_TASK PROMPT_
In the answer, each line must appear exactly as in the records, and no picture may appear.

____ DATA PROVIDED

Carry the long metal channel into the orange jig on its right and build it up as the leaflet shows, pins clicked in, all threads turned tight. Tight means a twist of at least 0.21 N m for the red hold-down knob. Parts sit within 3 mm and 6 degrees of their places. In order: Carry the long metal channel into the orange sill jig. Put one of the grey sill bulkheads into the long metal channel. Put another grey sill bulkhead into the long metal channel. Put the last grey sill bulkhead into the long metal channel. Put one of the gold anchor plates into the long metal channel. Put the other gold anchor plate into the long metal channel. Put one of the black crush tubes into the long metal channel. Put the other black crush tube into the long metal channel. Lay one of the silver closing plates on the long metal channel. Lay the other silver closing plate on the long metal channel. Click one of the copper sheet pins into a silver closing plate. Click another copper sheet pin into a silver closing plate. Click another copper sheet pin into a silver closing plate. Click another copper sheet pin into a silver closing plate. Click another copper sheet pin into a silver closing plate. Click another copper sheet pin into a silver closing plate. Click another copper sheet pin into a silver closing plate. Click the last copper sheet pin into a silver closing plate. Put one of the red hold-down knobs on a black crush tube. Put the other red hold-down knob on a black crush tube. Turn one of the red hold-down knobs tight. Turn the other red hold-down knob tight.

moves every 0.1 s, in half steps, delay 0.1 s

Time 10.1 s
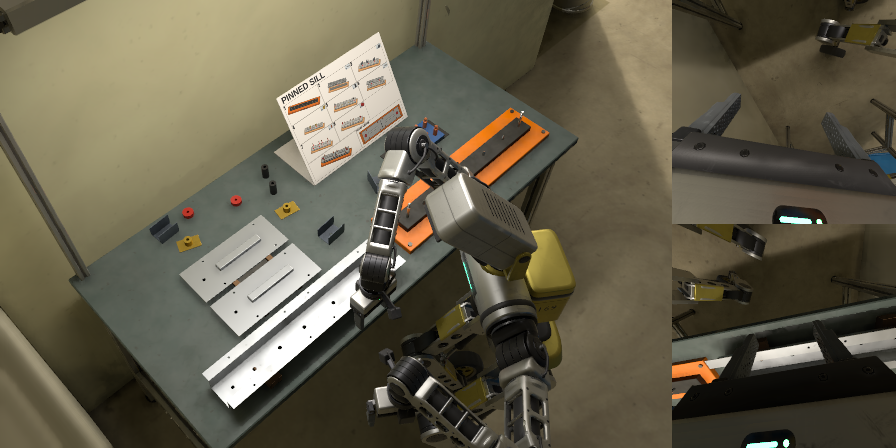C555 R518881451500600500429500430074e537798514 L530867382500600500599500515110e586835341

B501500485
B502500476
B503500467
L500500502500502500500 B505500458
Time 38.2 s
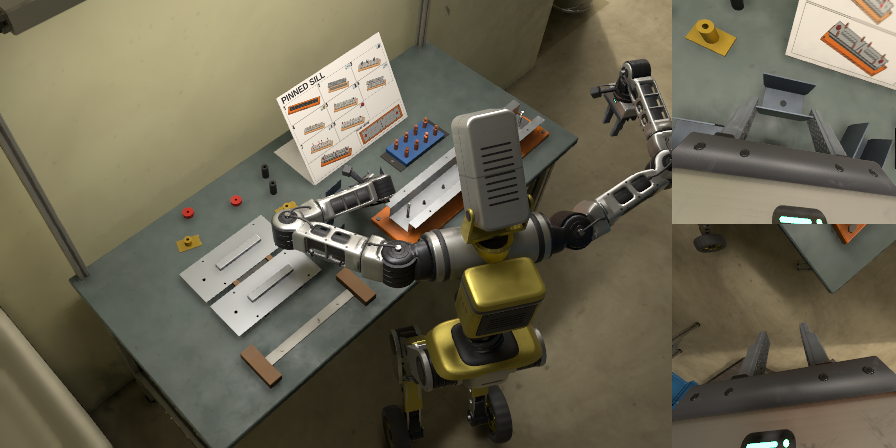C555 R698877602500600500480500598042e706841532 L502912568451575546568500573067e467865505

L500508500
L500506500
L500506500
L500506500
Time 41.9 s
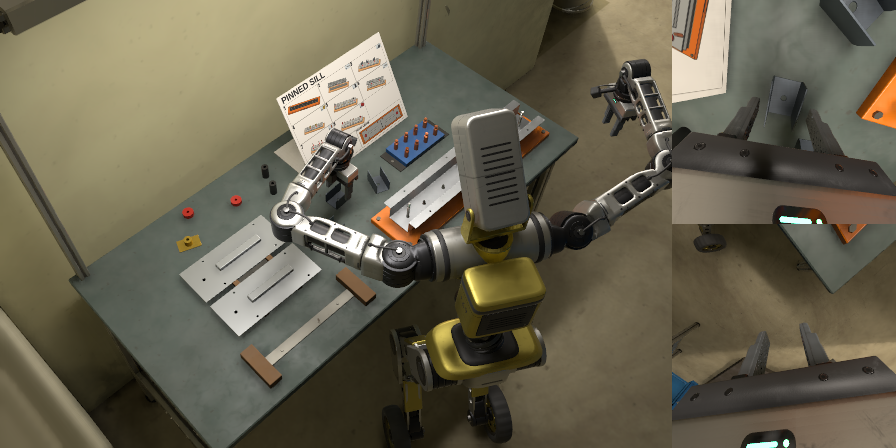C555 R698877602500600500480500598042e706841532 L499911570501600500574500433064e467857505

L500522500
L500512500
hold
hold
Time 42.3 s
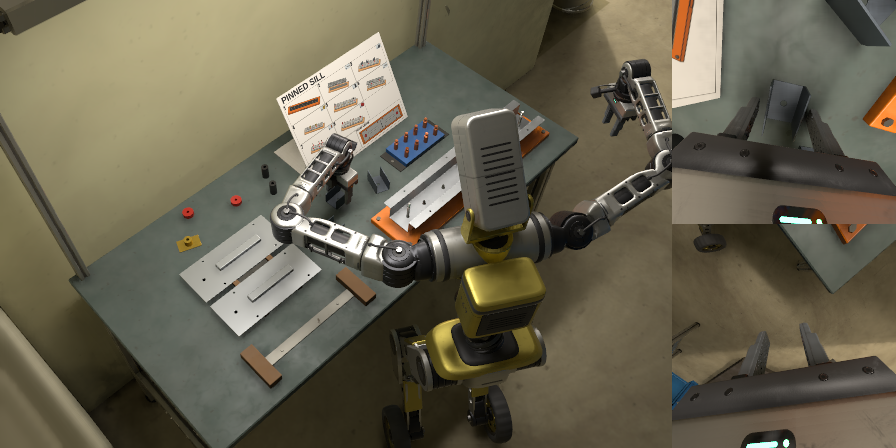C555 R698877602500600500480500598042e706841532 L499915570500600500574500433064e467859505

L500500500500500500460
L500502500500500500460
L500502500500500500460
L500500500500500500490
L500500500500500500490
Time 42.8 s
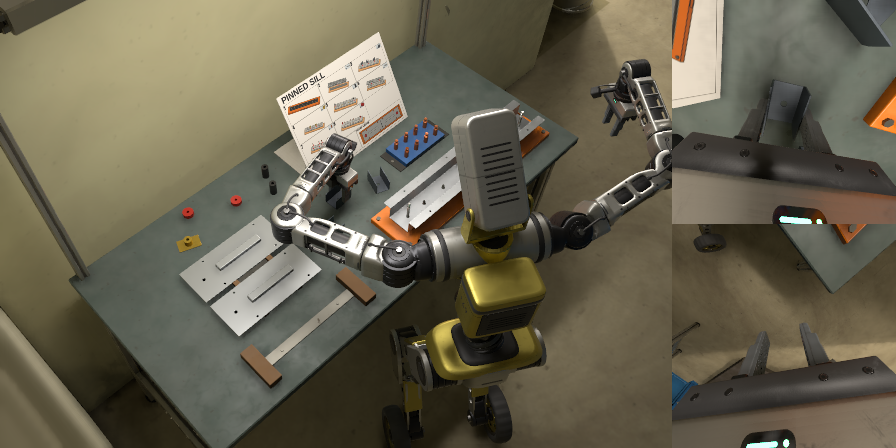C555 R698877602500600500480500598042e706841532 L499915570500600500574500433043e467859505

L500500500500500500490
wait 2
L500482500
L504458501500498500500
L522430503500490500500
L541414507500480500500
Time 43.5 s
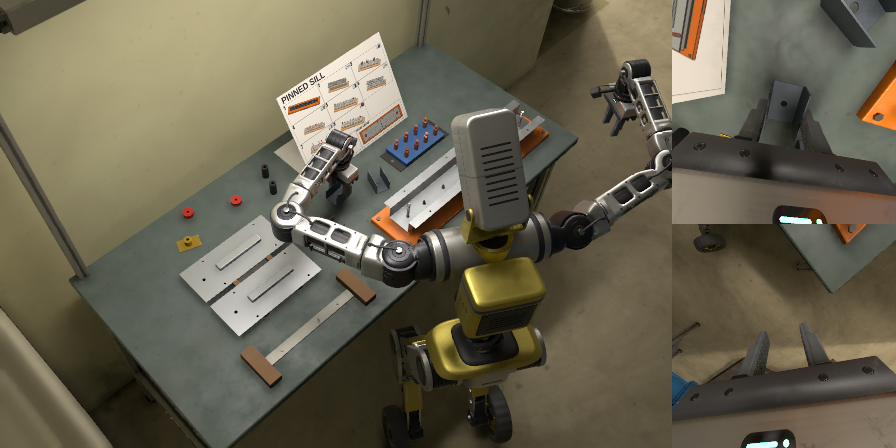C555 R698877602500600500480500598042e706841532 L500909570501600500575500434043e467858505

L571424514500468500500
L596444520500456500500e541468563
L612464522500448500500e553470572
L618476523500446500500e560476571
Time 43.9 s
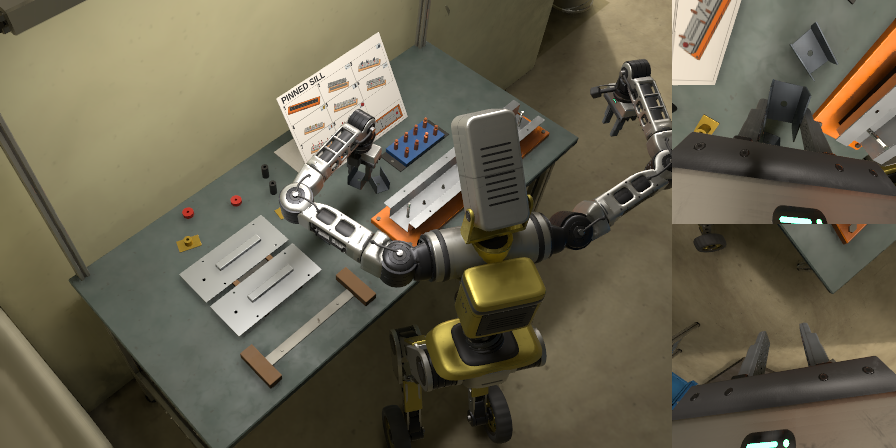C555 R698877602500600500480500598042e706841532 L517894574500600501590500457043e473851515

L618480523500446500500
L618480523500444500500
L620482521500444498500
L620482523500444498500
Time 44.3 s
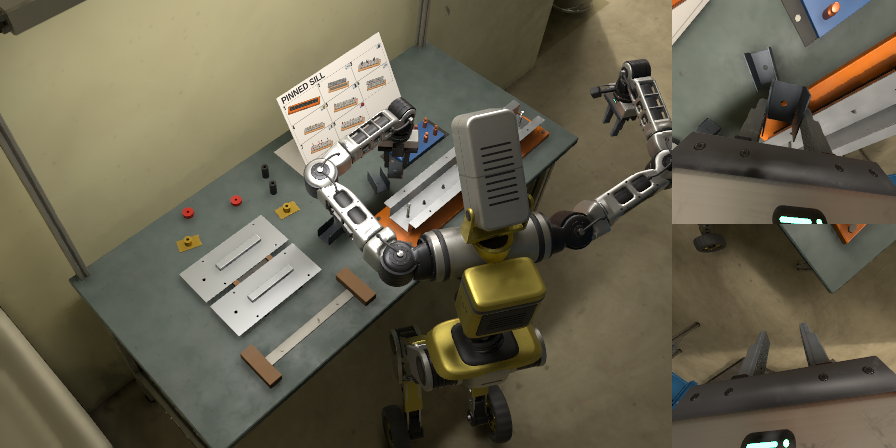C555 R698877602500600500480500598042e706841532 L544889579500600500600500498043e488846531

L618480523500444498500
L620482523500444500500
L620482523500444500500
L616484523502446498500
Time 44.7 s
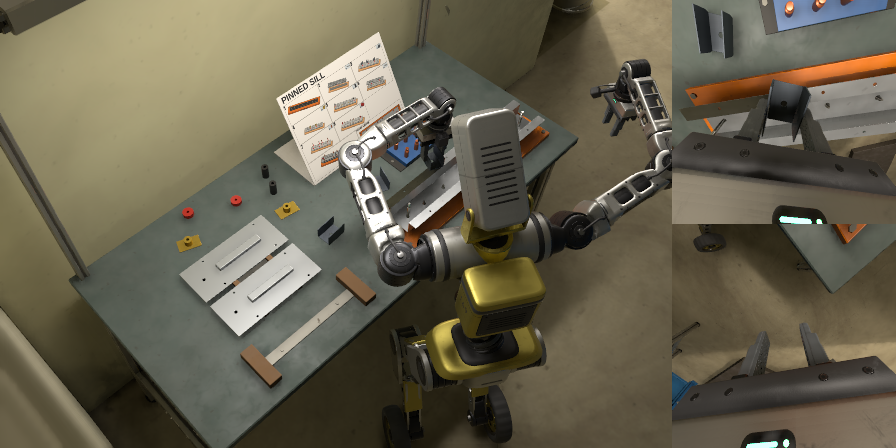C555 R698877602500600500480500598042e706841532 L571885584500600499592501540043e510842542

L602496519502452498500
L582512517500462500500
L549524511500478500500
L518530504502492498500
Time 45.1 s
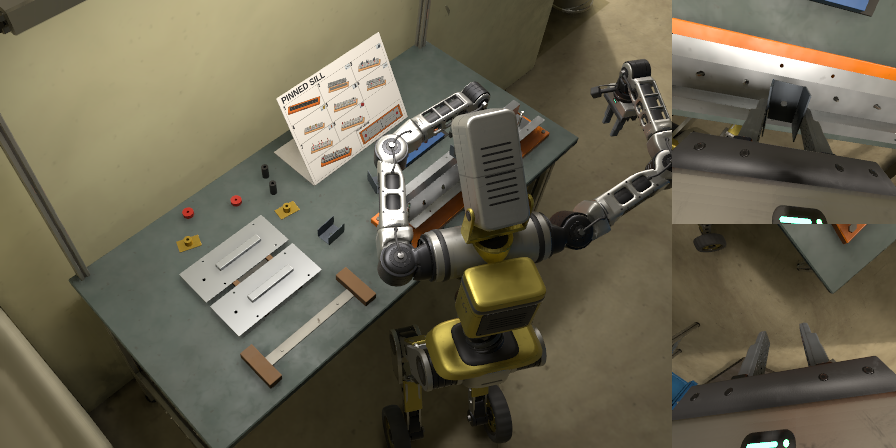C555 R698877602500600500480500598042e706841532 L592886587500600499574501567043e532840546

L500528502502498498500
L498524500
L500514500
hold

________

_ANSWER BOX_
Carry the long metal channel into the orange jig on its right and build it up as the leaflet shows, pins clicked in, all threads turned tight. Tight means a twist of at least 0.21 N m for the red hold-down knob. Parts sit within 3 mm and 6 degrees of their places. In order: Carry the long metal channel into the orange sill jig. Put one of the grey sill bulkheads into the long metal channel. Put another grey sill bulkhead into the long metal channel. Put the last grey sill bulkhead into the long metal channel. Put one of the gold anchor plates into the long metal channel. Put the other gold anchor plate into the long metal channel. Put one of the black crush tubes into the long metal channel. Put the other black crush tube into the long metal channel. Lay one of the silver closing plates on the long metal channel. Lay the other silver closing plate on the long metal channel. Click one of the copper sheet pins into a silver closing plate. Click another copper sheet pin into a silver closing plate. Click another copper sheet pin into a silver closing plate. Click another copper sheet pin into a silver closing plate. Click another copper sheet pin into a silver closing plate. Click another copper sheet pin into a silver closing plate. Click another copper sheet pin into a silver closing plate. Click the last copper sheet pin into a silver closing plate. Put one of the red hold-down knobs on a black crush tube. Put the other red hold-down knob on a black crush tube. Turn one of the red hold-down knobs tight. Turn the other red hold-down knob tight.

moves every 0.1 s, in half steps, delay 0.1 s

Time 10.1 s
C555 R518881451500600500429500430074e537798514 L530867382500600500599500515110e586835341

B501500485
B502500476
B503500467
L500500502500502500500 B505500458
Time 38.2 s
C555 R698877602500600500480500598042e706841532 L502912568451575546568500573067e467865505

L500508500
L500506500
L500506500
L500506500
Time 41.9 s
C555 R698877602500600500480500598042e706841532 L499911570501600500574500433064e467857505

L500522500
L500512500
hold
hold
Time 42.3 s
C555 R698877602500600500480500598042e706841532 L499915570500600500574500433064e467859505

L500500500500500500460
L500502500500500500460
L500502500500500500460
L500500500500500500490
L500500500500500500490
Time 42.8 s
C555 R698877602500600500480500598042e706841532 L499915570500600500574500433043e467859505

L500500500500500500490
wait 2
L500482500
L504458501500498500500
L522430503500490500500
L541414507500480500500
Time 43.5 s
C555 R698877602500600500480500598042e706841532 L500909570501600500575500434043e467858505

L571424514500468500500
L596444520500456500500e541468563
L612464522500448500500e553470572
L618476523500446500500e560476571
Time 43.9 s
C555 R698877602500600500480500598042e706841532 L517894574500600501590500457043e473851515

L618480523500446500500
L618480523500444500500
L620482521500444498500
L620482523500444498500
Time 44.3 s
C555 R698877602500600500480500598042e706841532 L544889579500600500600500498043e488846531

L618480523500444498500
L620482523500444500500
L620482523500444500500
L616484523502446498500
Time 44.7 s
C555 R698877602500600500480500598042e706841532 L571885584500600499592501540043e510842542

L602496519502452498500
L582512517500462500500
L549524511500478500500
L518530504502492498500
Time 45.1 s
C555 R698877602500600500480500598042e706841532 L592886587500600499574501567043e532840546

L500528502502498498500
L498524500
L500514500
hold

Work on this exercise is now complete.